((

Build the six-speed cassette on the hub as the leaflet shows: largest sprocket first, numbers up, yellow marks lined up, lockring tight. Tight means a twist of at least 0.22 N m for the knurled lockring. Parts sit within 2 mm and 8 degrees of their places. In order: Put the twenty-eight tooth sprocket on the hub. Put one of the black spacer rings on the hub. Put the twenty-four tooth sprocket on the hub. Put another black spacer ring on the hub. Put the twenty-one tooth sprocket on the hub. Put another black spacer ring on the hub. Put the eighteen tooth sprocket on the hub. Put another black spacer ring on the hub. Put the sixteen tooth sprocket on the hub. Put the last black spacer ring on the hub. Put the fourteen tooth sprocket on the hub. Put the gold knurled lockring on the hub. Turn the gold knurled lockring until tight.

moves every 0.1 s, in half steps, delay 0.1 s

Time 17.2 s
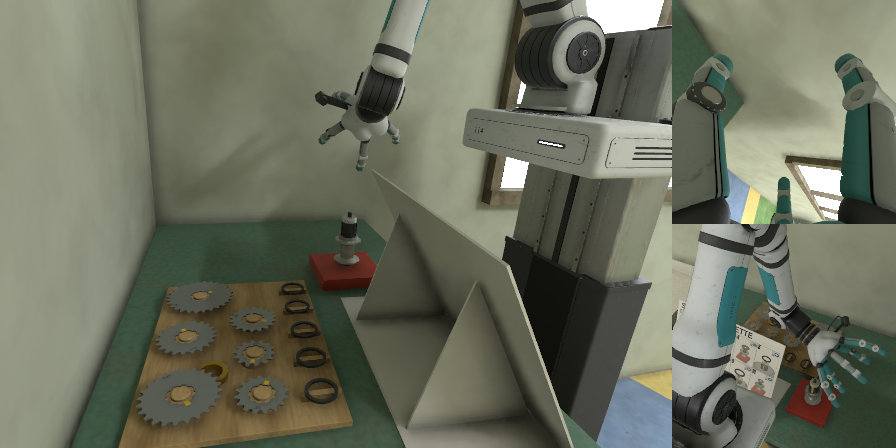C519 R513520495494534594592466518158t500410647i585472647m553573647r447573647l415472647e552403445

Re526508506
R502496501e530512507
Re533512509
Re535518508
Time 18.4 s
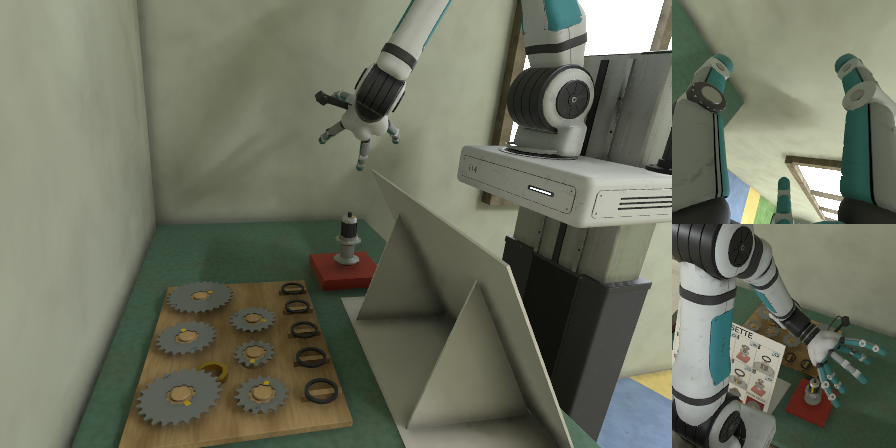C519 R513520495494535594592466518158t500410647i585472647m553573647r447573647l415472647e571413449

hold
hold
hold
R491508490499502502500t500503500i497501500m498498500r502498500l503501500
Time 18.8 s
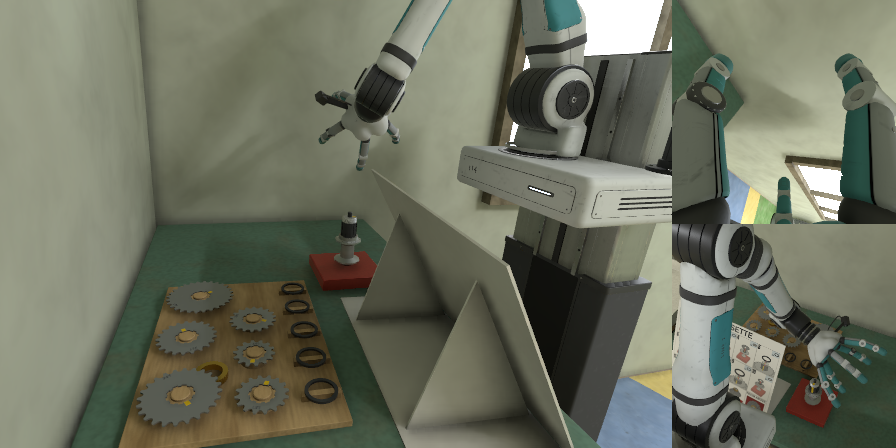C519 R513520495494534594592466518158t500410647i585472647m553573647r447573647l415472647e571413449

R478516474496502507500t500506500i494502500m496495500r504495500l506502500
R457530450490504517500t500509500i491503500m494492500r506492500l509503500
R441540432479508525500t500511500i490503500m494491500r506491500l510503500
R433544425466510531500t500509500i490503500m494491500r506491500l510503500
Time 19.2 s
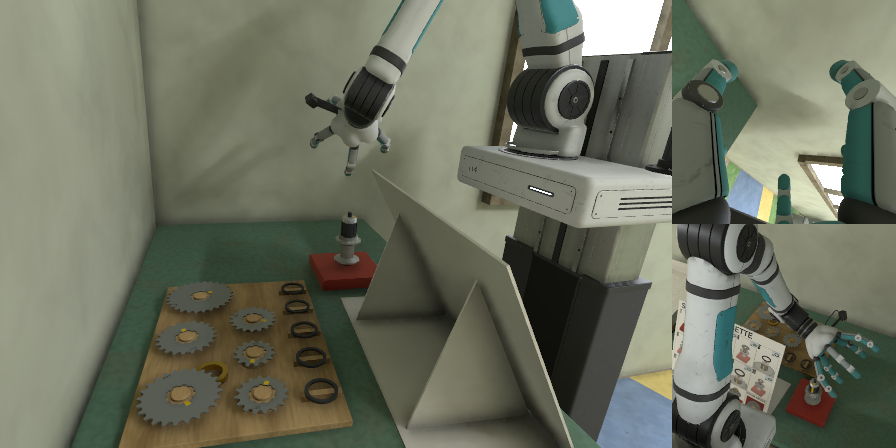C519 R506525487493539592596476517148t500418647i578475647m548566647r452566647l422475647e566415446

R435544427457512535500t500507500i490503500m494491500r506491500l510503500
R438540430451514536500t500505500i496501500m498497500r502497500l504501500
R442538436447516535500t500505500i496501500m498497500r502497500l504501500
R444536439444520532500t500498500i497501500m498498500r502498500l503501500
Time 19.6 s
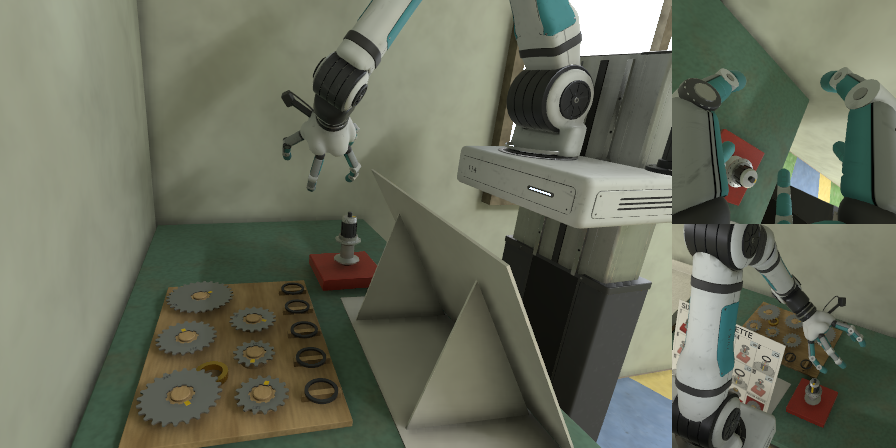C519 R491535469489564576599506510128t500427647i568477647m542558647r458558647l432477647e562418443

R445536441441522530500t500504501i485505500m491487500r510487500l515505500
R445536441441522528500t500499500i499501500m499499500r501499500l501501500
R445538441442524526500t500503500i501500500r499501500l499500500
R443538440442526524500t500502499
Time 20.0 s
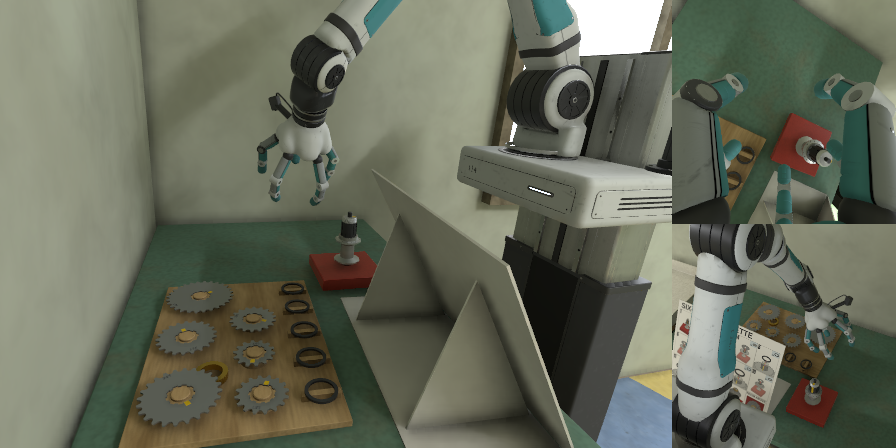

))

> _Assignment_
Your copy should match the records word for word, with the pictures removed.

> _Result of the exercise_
Build the six-speed cassette on the hub as the leaflet shows: largest sprocket first, numbers up, yellow marks lined up, lockring tight. Tight means a twist of at least 0.22 N m for the knurled lockring. Parts sit within 2 mm and 8 degrees of their places. In order: Put the twenty-eight tooth sprocket on the hub. Put one of the black spacer rings on the hub. Put the twenty-four tooth sprocket on the hub. Put another black spacer ring on the hub. Put the twenty-one tooth sprocket on the hub. Put another black spacer ring on the hub. Put the eighteen tooth sprocket on the hub. Put another black spacer ring on the hub. Put the sixteen tooth sprocket on the hub. Put the last black spacer ring on the hub. Put the fourteen tooth sprocket on the hub. Put the gold knurled lockring on the hub. Turn the gold knurled lockring until tight.

moves every 0.1 s, in half steps, delay 0.1 s

Time 17.2 s
C519 R513520495494534594592466518158t500410647i585472647m553573647r447573647l415472647e552403445

Re526508506
R502496501e530512507
Re533512509
Re535518508
Time 18.4 s
C519 R513520495494535594592466518158t500410647i585472647m553573647r447573647l415472647e571413449

hold
hold
hold
R491508490499502502500t500503500i497501500m498498500r502498500l503501500
Time 18.8 s
C519 R513520495494534594592466518158t500410647i585472647m553573647r447573647l415472647e571413449

R478516474496502507500t500506500i494502500m496495500r504495500l506502500
R457530450490504517500t500509500i491503500m494492500r506492500l509503500
R441540432479508525500t500511500i490503500m494491500r506491500l510503500
R433544425466510531500t500509500i490503500m494491500r506491500l510503500
Time 19.2 s
C519 R506525487493539592596476517148t500418647i578475647m548566647r452566647l422475647e566415446

R435544427457512535500t500507500i490503500m494491500r506491500l510503500
R438540430451514536500t500505500i496501500m498497500r502497500l504501500
R442538436447516535500t500505500i496501500m498497500r502497500l504501500
R444536439444520532500t500498500i497501500m498498500r502498500l503501500
Time 19.6 s
C519 R491535469489564576599506510128t500427647i568477647m542558647r458558647l432477647e562418443

R445536441441522530500t500504501i485505500m491487500r510487500l515505500
R445536441441522528500t500499500i499501500m499499500r501499500l501501500
R445538441442524526500t500503500i501500500r499501500l499500500
R443538440442526524500t500502499
Time 20.0 s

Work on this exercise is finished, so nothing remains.